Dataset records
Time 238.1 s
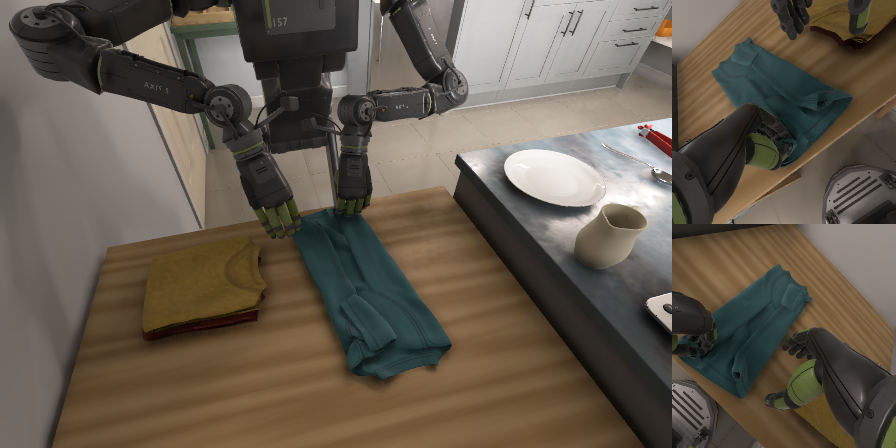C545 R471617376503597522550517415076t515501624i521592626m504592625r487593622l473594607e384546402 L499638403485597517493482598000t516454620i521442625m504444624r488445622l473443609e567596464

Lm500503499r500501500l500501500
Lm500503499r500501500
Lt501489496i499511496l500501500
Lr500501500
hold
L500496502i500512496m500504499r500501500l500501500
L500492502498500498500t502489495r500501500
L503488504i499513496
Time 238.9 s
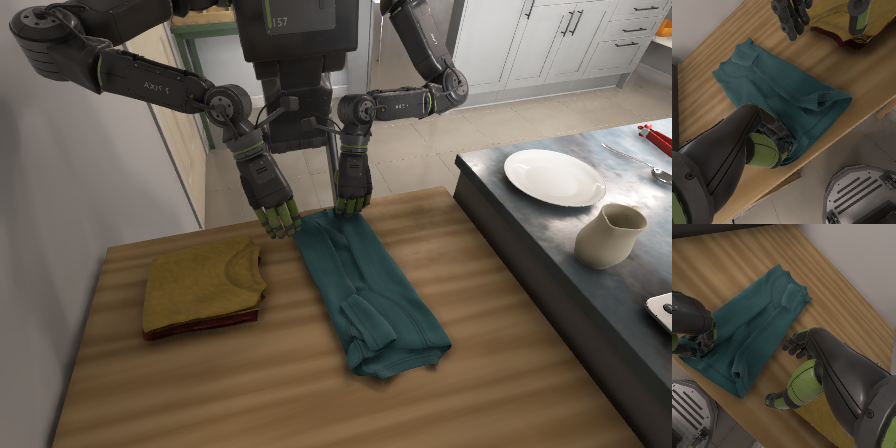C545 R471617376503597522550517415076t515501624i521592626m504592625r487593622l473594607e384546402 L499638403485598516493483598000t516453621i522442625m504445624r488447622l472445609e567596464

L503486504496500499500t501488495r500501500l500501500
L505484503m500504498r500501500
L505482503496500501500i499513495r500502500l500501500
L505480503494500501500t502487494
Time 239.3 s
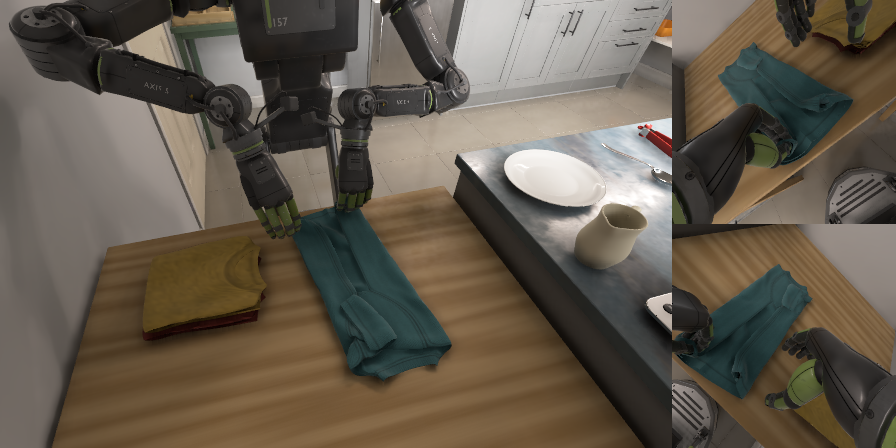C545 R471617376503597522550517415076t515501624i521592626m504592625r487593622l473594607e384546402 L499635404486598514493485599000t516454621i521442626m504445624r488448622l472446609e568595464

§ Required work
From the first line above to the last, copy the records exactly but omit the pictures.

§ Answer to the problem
Time 238.1 s
C545 R471617376503597522550517415076t515501624i521592626m504592625r487593622l473594607e384546402 L499638403485597517493482598000t516454620i521442625m504444624r488445622l473443609e567596464

Lm500503499r500501500l500501500
Lm500503499r500501500
Lt501489496i499511496l500501500
Lr500501500
hold
L500496502i500512496m500504499r500501500l500501500
L500492502498500498500t502489495r500501500
L503488504i499513496
Time 238.9 s
C545 R471617376503597522550517415076t515501624i521592626m504592625r487593622l473594607e384546402 L499638403485598516493483598000t516453621i522442625m504445624r488447622l472445609e567596464

L503486504496500499500t501488495r500501500l500501500
L505484503m500504498r500501500
L505482503496500501500i499513495r500502500l500501500
L505480503494500501500t502487494
Time 239.3 s
C545 R471617376503597522550517415076t515501624i521592626m504592625r487593622l473594607e384546402 L499635404486598514493485599000t516454621i521442626m504445624r488448622l472446609e568595464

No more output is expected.